In the NHS, generic prescribing has been rising since 1976 and stood at 84% in 2015. The Kings Fund estimates this has saved the NHS around £7.1 billion in total. However, it calculates there is still room for improvement, with potential for rates to rise to 90%, especially as there is variation between general practices.[ 5 ]

In the US, generics prescription rates stand at 89% on average but again, could be higher. In a society where the payment often falls on the patient, generics are even more important as patients are nearly three times more likely to abandon a branded medication because of the high cost.[ 6 ]   

To encourage more generics prescription, Mitesh Patel, director of The Nudge Unit at Penn Medicine Center[ 7 ] recently trialled a tiny tweak to the prescription order system on the University of Pennsylvania Electronic Health Record system.

When doctors there select the drug they want to prescribe they click on a drop down menu. Previously, branded drugs were listed at the top of that menu and generics at the bottom. Patel flipped the order – it had an astounding effect. Before the trial, the generics prescribing rate at Penn Medicine was around 75.0%. Immediately after the change in the drop down order, the generic prescribing rate increased to 98.4% and remained there for the 10-month test period.[ 8 ]

Why might this tiny change have had such a big impact? Sometimes the order in which items are listed can have subconscious effects on our decision-making. For instance, it may be that doctors presumed the medical community’s preferred choice of drug was the one listed first. Or perhaps, short of time and energy, they scrolled down to the first drug they saw that matched what they were looking for and looked no further.

While Patel admits that one of the biggest barriers to these kinds of interventions is that many clinicians are resistant to change and the concept of being ‘nudged’, he counters that “we often don't realise that we are already being nudged by the design and choice architecture of whatever electronic health record system we are using. It influences our choices every day, but often this is overlooked."[ 9 ] 

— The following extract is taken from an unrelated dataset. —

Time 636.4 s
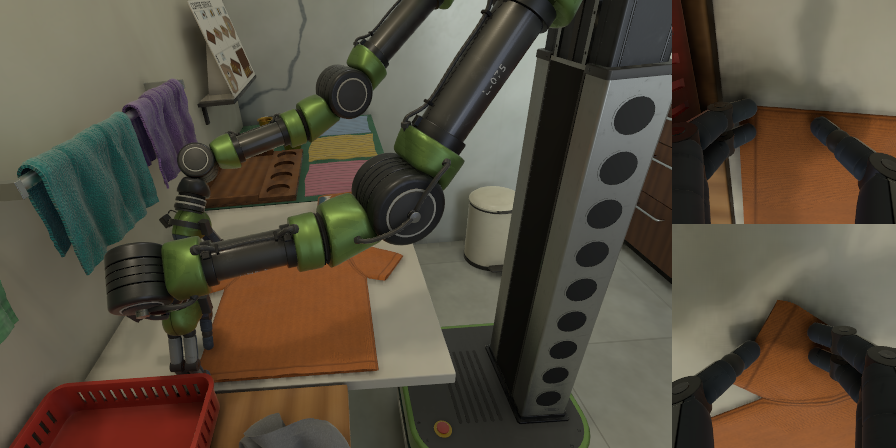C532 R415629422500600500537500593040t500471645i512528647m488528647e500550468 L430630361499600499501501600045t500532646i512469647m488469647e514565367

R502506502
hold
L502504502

The examples provide a snapshot of just a few of the simple, low-cost, yet astoundingly effective initiatives leveraging behavioural science to improve patient care by improving clinician decision-making.  Moreover, we may soon see more units like the Penn Nudge Unit, currently one of its kind, working to integrate behavioural science into medical processes and IT systems. While AI-assisted healthcare is taking the limelight, BE-assisted healthcare may be equally deserving of some attention.


[ 7 ] The Penn Nudge Unit was launched in 2016, to systematically develop and test approaches drawing in behavioural science to improve health care delivery and is the world’s first research unit of its kind established inside a health system.